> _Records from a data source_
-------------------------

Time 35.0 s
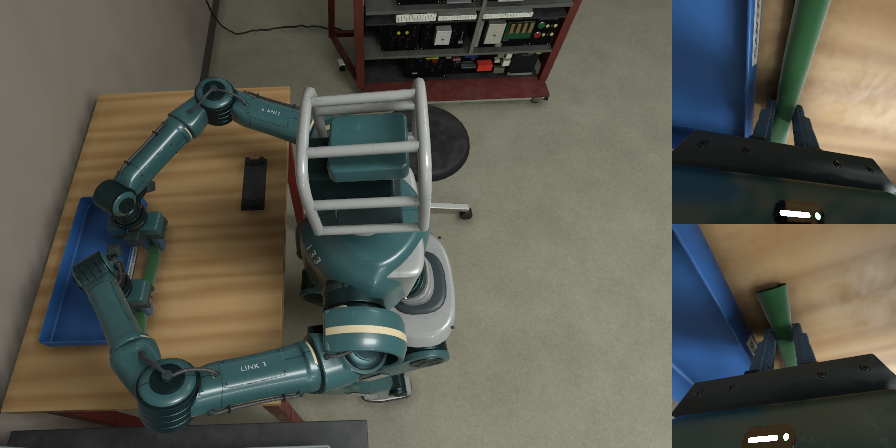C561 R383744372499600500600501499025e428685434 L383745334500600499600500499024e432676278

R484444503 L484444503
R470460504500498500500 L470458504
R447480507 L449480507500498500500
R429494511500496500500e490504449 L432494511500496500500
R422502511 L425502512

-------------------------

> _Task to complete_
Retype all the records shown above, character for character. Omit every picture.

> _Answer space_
Time 35.0 s
C561 R383744372499600500600501499025e428685434 L383745334500600499600500499024e432676278

R484444503 L484444503
R470460504500498500500 L470458504
R447480507 L449480507500498500500
R429494511500496500500e490504449 L432494511500496500500
R422502511 L425502512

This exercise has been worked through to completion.